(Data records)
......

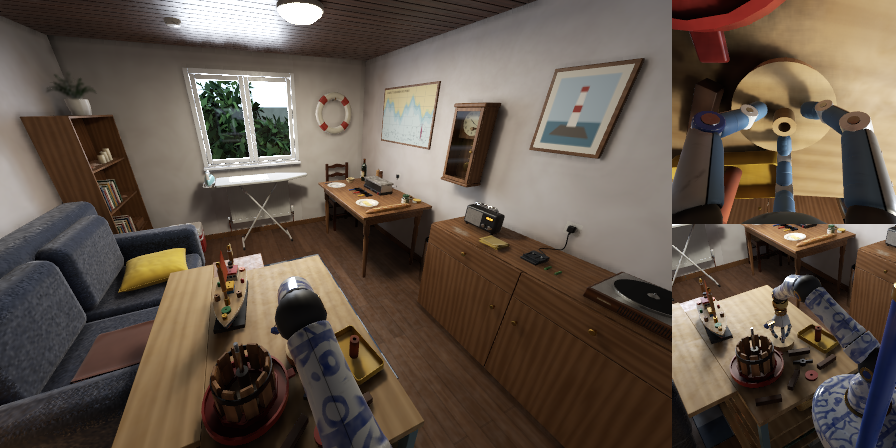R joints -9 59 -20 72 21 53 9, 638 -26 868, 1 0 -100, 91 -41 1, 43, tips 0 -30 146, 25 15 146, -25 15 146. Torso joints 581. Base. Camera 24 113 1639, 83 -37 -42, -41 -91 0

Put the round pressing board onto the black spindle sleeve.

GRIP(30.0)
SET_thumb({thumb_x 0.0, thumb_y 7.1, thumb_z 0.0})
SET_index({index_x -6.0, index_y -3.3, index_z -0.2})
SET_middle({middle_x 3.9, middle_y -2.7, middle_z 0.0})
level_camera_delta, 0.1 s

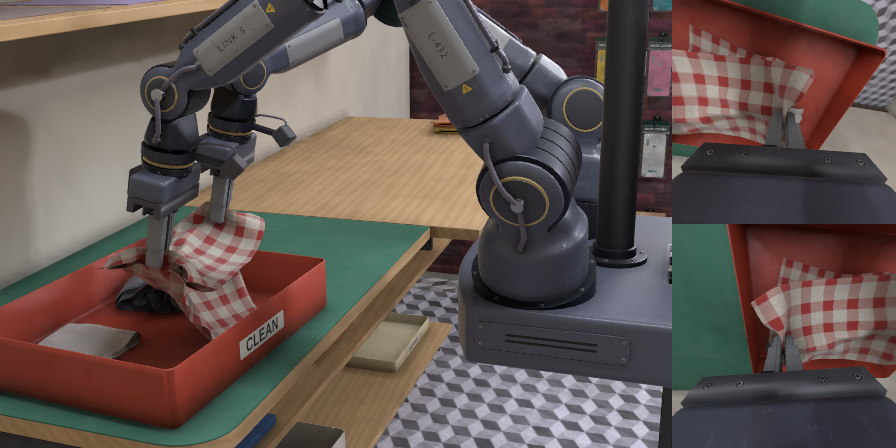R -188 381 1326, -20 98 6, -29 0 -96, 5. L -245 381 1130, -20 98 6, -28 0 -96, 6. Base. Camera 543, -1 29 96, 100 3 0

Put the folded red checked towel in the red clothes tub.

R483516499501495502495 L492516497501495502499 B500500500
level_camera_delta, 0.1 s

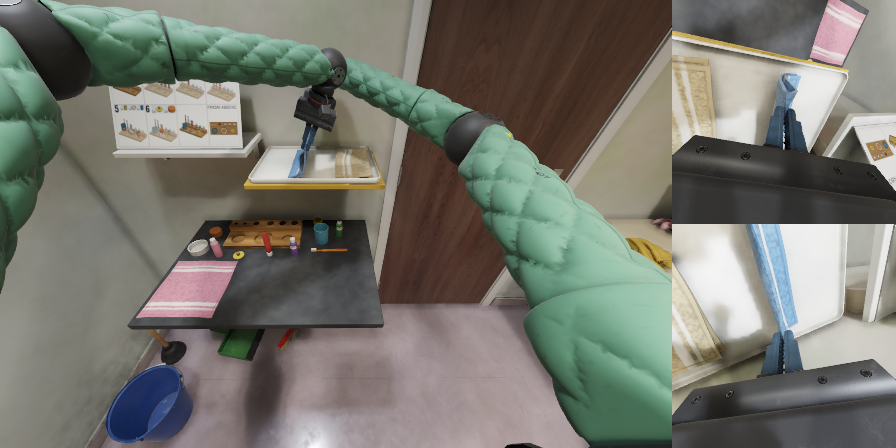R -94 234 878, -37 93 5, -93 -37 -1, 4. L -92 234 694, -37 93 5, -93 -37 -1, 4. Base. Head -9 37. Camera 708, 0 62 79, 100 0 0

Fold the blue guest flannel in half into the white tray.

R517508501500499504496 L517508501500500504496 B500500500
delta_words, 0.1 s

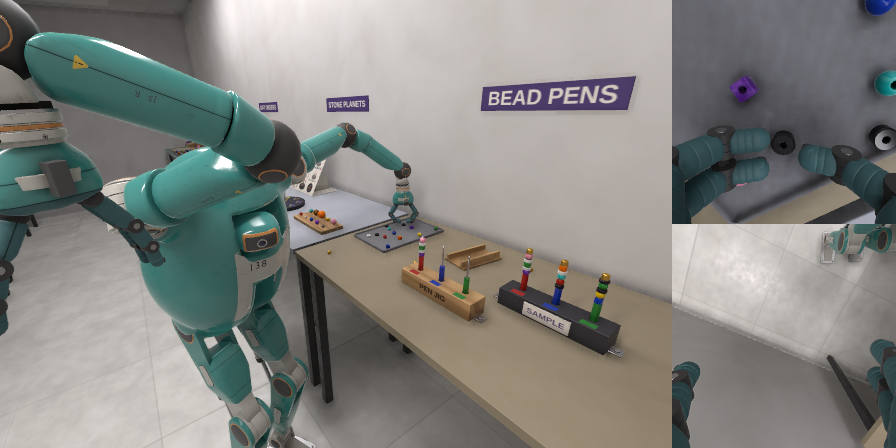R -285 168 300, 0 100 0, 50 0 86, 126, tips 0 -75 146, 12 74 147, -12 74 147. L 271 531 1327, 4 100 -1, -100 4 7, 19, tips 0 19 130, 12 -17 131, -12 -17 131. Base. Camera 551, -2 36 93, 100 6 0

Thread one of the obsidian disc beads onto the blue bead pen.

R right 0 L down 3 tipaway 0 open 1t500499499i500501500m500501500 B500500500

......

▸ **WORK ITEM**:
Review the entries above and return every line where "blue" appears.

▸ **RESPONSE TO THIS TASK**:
Fold the blue guest flannel in half into the white tray.
Thread one of the obsidian disc beads onto the blue bead pen.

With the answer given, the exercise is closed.